For many years, healthcare policy researchers have put forward the notion that Medicare spending variations across the U.S. are solely due to wasteful practices and overtreatment — an idea that neurosurgery has repeatedly challenged. A recent study, published in the journal Medical Care — Research and Review, agrees with us that this simply is not the case. In fact, (as this Kaiser Health News piece points out) the paper concludes that health differences — NOT wasteful practices — around the country explains between 75 percent and 85 percent of the cost variations. We aren’t math majors here at Neurosurgery Blog, but it doesn’t take a mathematician to figure out that “between 75 percent and 85 percent” is a huge piece of the Medicare healthcare spending variation pie, and this finding really drives a stake through the heart of the idea that there might be a lot of savings within the healthcare system simply by limiting certain medical services.

Pursuant to a Congressional directive, the Institute of Medicine (IOM) panel is currently evaluating whether Medicare should pay less to hospitals and physicians in areas with heavy use of medical services and more in areas of the country where spending is lower. We agree with Congress — finding optimum efficiency is a good thing — but banking on the buckets full of savings it could yield might not be the best bet. There simply is no evidence that these ideas are effective in encouraging higher quality and lower costs, so perhaps it is time for policymakers to abandon this line of thinking. As Buz Cooper, MD, has repeatedly pointed out, most spending variations can be attributed to the fact that disease prevalence is greatest among individuals who are poor, poorly educated, often minorities, and usually residing in densely poor neighborhoods. Healthcare utilization and spending is higher among this population, and because poverty is geographic, increased utilization naturally follows these geographic patterns.

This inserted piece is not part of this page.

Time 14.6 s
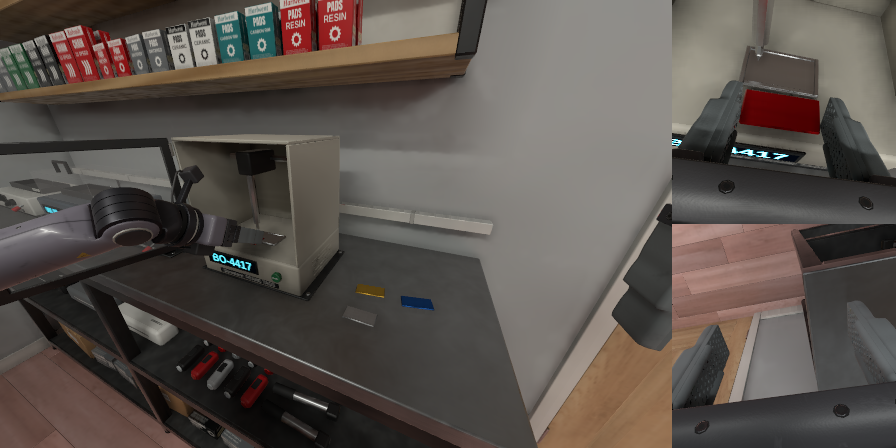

Right now physicians in every region of the country face cumulative financial penalties if they do not successfully participate in multiple Medicare programs, including the e-prescribing program, the electronic health record (EHR) meaningful use program and the Physician Quality Reporting System (PQRS). These cuts are on top of the sustainable growth rate (SGR) and other budget deficit-related cuts, and, as we have said before, the cumulative pay cut to physicians adds up to at least a whopping 85 percent over the next nine years.  This figure doesn’t even begin to factor in the potential of lower payments to providers based on unproven and flawed explanations for Medicare spending variations.

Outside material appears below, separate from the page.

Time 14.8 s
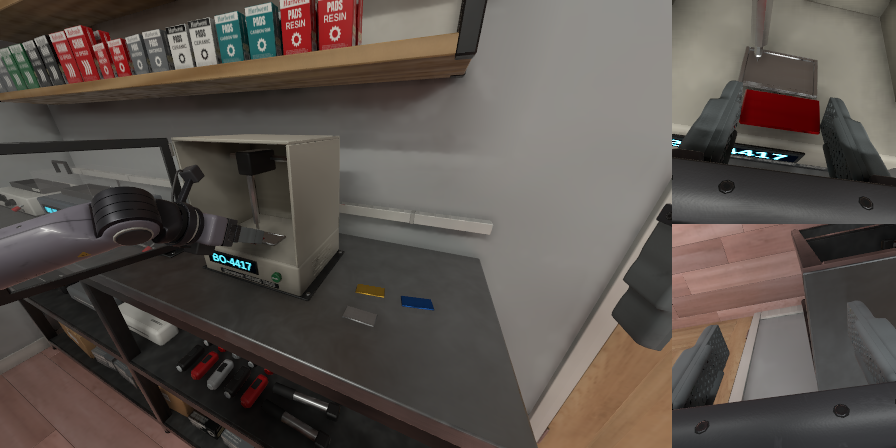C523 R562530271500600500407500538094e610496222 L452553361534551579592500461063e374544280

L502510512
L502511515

In commenting on the Reschovsky paper, Dr. Cooper summed up this entire debate well by posing a number of questions:

Isn’t it time to stop this foolishness about geographic variation being a manifestation of variation in practice? Wouldn’t it have been wonderful if that could have occurred before all of the foolish incentives and penalties were written into Obama-care? Shouldn’t someone be held accountable for deceiving congress, distorting the practice of medicine and bilking the profession?  Isn’t it time that the high health care costs of poverty became a focus of national attention? Don’t we owe our children a health care system that they can sustain?

Neurosurgeons have been at the forefront of discussions on the best way to implement payment reform measures and it is high time that move beyond the Dartmouth narrative to find creative solutions that will improve the value of our healthcare system.